To that, I can offer at least one answer: Ever heard of the Big Bang theory? Before Hoyle, scientists believed that the universe was ageless. But the Big Bang proved that the universe actually had a beginning.
The universe is proven to have had a BEGINNING. What does that imply about this oneness? What does that imply about the origin of life? What does it imply about consciousness?
And what does it imply about atheists who are constantly trying to figure out the Source from which this universe of Oneness began? Their sadhana is essentially the same.
Posted by: sant64 | June 21, 2024 at 09:20 AM
sant64, what you're describing in pantheism, which in no way is compatible with major theistic religions: Christianity, Judaism, Islam. Pantheism doesn't have room for a personal God, since nature is considered to be "God." So you're very much wrong when you say that atheism, which considers nature to be the sole demonstrable reality, is akin to religiosity.
Ask religious believers if they consider nature to be identical to God. Very few will say it is, because most religions assume a personal God who has intentions, creates the universe, issues commandments, performs miracles, responds to prayers, and such. Wikipedia has an informative page about pantheism.

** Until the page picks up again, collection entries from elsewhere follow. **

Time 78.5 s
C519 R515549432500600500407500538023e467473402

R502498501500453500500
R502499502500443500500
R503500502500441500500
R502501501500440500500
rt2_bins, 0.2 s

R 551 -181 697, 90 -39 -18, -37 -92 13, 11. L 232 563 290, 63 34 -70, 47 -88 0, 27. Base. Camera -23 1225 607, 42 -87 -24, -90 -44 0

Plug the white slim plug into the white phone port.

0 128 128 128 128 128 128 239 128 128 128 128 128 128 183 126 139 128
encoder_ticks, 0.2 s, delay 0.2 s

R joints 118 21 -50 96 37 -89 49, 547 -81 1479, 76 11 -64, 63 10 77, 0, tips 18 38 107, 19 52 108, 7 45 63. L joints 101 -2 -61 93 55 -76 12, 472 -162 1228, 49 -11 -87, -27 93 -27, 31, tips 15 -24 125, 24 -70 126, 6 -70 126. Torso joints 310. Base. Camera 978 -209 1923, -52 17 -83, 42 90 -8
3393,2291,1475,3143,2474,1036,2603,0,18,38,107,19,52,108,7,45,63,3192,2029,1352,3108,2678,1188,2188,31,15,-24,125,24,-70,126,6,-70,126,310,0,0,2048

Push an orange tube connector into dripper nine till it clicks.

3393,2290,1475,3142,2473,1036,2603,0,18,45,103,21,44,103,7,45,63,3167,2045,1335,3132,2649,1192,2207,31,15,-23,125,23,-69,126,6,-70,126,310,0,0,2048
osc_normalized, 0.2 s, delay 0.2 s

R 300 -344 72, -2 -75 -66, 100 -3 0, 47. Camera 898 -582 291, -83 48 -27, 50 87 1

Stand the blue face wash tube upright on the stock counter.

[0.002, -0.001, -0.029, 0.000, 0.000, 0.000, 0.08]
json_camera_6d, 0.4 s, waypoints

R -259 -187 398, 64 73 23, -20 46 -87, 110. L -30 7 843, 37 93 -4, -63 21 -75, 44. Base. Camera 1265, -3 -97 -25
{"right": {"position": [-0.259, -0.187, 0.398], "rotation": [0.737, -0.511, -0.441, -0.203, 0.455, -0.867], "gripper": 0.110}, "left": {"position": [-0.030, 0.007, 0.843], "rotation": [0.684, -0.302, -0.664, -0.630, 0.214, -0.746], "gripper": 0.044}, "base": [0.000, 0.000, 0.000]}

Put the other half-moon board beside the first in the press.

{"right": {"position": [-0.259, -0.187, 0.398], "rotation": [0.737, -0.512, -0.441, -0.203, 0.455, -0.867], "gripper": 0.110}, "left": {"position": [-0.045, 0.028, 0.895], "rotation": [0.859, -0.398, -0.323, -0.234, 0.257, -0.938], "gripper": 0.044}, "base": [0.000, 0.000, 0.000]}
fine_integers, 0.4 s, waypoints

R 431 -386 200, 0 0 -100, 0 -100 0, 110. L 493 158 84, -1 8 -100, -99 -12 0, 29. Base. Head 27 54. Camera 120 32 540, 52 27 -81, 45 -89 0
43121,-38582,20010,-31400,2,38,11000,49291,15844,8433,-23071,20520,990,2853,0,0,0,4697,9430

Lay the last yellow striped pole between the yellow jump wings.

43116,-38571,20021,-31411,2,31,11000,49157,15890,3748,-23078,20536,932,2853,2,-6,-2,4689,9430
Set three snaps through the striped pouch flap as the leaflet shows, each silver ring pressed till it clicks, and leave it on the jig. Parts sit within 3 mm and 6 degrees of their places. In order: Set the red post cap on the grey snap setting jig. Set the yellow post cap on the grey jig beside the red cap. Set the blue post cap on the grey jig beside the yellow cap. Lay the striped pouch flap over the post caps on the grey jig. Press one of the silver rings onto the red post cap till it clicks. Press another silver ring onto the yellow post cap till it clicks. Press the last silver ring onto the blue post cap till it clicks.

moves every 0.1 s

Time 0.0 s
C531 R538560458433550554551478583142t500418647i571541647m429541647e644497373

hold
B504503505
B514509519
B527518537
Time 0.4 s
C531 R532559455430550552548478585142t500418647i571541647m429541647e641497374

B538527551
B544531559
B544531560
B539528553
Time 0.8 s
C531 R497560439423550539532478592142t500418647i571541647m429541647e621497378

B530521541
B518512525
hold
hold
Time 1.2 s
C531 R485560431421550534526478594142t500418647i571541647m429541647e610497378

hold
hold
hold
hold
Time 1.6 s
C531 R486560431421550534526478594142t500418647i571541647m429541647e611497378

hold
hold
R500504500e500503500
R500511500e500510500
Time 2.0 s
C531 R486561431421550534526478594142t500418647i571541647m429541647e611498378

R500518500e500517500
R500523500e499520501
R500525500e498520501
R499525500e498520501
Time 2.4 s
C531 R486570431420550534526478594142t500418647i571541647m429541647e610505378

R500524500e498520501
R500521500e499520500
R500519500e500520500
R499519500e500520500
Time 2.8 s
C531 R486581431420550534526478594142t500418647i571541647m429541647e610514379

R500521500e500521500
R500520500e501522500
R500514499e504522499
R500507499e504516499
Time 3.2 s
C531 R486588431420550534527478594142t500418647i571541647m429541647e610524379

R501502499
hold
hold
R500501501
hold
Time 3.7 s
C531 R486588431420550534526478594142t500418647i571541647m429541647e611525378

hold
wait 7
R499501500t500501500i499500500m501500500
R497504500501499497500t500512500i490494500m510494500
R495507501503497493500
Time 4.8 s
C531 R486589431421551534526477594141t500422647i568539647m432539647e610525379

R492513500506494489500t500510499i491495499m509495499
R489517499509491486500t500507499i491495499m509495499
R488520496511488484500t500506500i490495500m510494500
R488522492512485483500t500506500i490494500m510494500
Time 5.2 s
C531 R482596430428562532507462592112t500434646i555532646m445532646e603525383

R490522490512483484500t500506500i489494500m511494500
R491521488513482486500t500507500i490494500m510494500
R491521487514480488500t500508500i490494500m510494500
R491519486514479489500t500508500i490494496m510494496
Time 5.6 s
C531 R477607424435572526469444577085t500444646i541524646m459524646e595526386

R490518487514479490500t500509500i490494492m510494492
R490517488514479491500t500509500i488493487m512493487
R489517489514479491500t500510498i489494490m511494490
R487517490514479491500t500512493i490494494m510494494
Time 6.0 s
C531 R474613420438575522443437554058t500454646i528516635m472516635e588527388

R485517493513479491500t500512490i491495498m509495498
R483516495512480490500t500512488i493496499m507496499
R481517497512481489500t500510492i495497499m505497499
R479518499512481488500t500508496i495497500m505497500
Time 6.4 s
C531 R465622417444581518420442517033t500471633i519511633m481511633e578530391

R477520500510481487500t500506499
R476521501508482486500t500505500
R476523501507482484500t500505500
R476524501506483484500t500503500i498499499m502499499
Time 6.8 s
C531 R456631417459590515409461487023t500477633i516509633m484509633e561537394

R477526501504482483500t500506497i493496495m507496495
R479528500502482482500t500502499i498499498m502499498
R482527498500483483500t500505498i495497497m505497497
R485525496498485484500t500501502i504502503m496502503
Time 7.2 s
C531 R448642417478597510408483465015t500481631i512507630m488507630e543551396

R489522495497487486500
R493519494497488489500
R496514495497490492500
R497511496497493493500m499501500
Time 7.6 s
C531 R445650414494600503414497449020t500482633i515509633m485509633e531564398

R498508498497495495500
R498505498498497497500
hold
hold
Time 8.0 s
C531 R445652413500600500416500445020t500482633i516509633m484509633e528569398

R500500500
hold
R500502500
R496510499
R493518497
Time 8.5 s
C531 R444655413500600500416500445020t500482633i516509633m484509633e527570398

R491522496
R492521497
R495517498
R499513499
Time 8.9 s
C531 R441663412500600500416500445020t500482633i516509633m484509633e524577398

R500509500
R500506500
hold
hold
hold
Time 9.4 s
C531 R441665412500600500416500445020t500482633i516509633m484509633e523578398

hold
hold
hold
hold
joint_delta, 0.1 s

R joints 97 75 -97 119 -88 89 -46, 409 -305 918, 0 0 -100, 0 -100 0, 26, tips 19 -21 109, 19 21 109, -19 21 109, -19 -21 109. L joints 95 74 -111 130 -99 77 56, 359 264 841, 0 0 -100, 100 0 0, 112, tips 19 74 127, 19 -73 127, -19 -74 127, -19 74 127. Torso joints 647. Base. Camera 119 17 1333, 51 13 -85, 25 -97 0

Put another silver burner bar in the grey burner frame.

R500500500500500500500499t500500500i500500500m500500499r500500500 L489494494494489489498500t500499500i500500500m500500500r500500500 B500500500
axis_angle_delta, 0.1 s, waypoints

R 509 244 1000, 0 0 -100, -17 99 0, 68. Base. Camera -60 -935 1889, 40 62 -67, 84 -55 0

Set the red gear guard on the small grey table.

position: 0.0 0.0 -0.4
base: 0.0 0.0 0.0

https://en.wikipedia.org/wiki/Pantheism
Posted by: Brian Hines | June 21, 2024 at 10:40 AM
Asking "What is the meaning of life without God?" is like a slave asking "When there is no master, who should I serve?" Since I am a slave, I must have a master.
This reflects a state of deep mental slavery. That is, the person has accepted that he was born to be a slave to an invisible power and he cannot imagine any other purpose for life than this.
Atheists are of the same type all over the world, those who oppose all types of faith and unscientific methods in one voice. But India is the only country where many varieties of atheists are also present.
Some types of atheists found in India –
1. Buddha ones
2. Osho ones
3. Krishnamurthy ones
4. Jai Bhim ones
5. Marx ones
6. Spiritual ones
7. Former ones
And brother, if any is left out, please add it.
Posted by: AA | June 21, 2024 at 11:42 AM
I have a compromise. Let us all agree, at the very least, that consciousness is super-but-natural!